Investigate presence of understory
# Understory -------------------------------------------------------------------
sum(rawData$UNDERSTORY_PRESENT == "Yes")
## [1] 16
unique(rawData$UNDERSTORY_COVER)
## [1] NA "Other_Crop"
Sixteen points in other crop exist as understory. Will exclude, as it’s already included in the agroforestry landuse by default.

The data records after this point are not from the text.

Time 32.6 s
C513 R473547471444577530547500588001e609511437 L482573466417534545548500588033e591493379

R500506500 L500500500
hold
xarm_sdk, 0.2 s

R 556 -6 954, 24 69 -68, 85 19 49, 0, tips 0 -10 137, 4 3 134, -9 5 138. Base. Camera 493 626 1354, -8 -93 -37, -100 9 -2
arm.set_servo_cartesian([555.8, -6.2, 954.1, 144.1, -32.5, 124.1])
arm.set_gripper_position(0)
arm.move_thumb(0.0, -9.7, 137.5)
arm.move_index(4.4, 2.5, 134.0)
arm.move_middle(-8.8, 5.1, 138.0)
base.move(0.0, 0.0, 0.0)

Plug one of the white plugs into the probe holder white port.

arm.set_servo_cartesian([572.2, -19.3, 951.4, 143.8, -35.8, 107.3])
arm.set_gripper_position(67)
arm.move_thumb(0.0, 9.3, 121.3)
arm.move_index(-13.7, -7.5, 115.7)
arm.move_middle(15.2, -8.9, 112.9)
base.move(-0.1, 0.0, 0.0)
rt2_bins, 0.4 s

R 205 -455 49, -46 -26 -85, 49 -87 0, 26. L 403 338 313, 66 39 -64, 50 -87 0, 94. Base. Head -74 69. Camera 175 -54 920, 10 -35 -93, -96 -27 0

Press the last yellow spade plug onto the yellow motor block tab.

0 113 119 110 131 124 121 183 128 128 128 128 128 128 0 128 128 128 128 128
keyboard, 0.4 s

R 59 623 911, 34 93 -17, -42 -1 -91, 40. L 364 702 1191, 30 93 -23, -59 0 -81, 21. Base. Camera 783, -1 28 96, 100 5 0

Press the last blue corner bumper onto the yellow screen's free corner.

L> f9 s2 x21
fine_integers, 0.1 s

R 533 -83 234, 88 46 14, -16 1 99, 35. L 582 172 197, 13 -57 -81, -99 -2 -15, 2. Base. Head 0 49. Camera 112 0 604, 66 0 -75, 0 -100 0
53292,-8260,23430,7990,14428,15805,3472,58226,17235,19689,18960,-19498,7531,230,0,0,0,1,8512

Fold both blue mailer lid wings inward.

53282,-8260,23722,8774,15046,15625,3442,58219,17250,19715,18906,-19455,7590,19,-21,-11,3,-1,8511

# calculate Carbon values for areas --------------------------------------------
carbonMono <- c(#"Banana" = 5.7, #from Philippines
"Coconut" = 48.9, #From Thailand
"Coffee" = 5.4, # From Vietnam
"Fruit_Nut" = 67, # from Thailand
"Oil_Palm" = 38.97, # from Indonesia
"Pulpwood" = 23, # from Vietnam
"Rubber" = 31.83, # mean of time average from Vietnam & Thailand
#"Rice" = 4.2, # From Thailand
#"Tea" = 15.53, # from Vietnam
"Other_Crop" = 8.08, # mean from several sources
"Other_Tree" = 43.28, # mean of trees
#"Other_Palm" = 22.92, # average of palms
"Other_Shrub" = 10.46, # mean of shrubs
"Herbaceous" = 6.82) # same as "other crops"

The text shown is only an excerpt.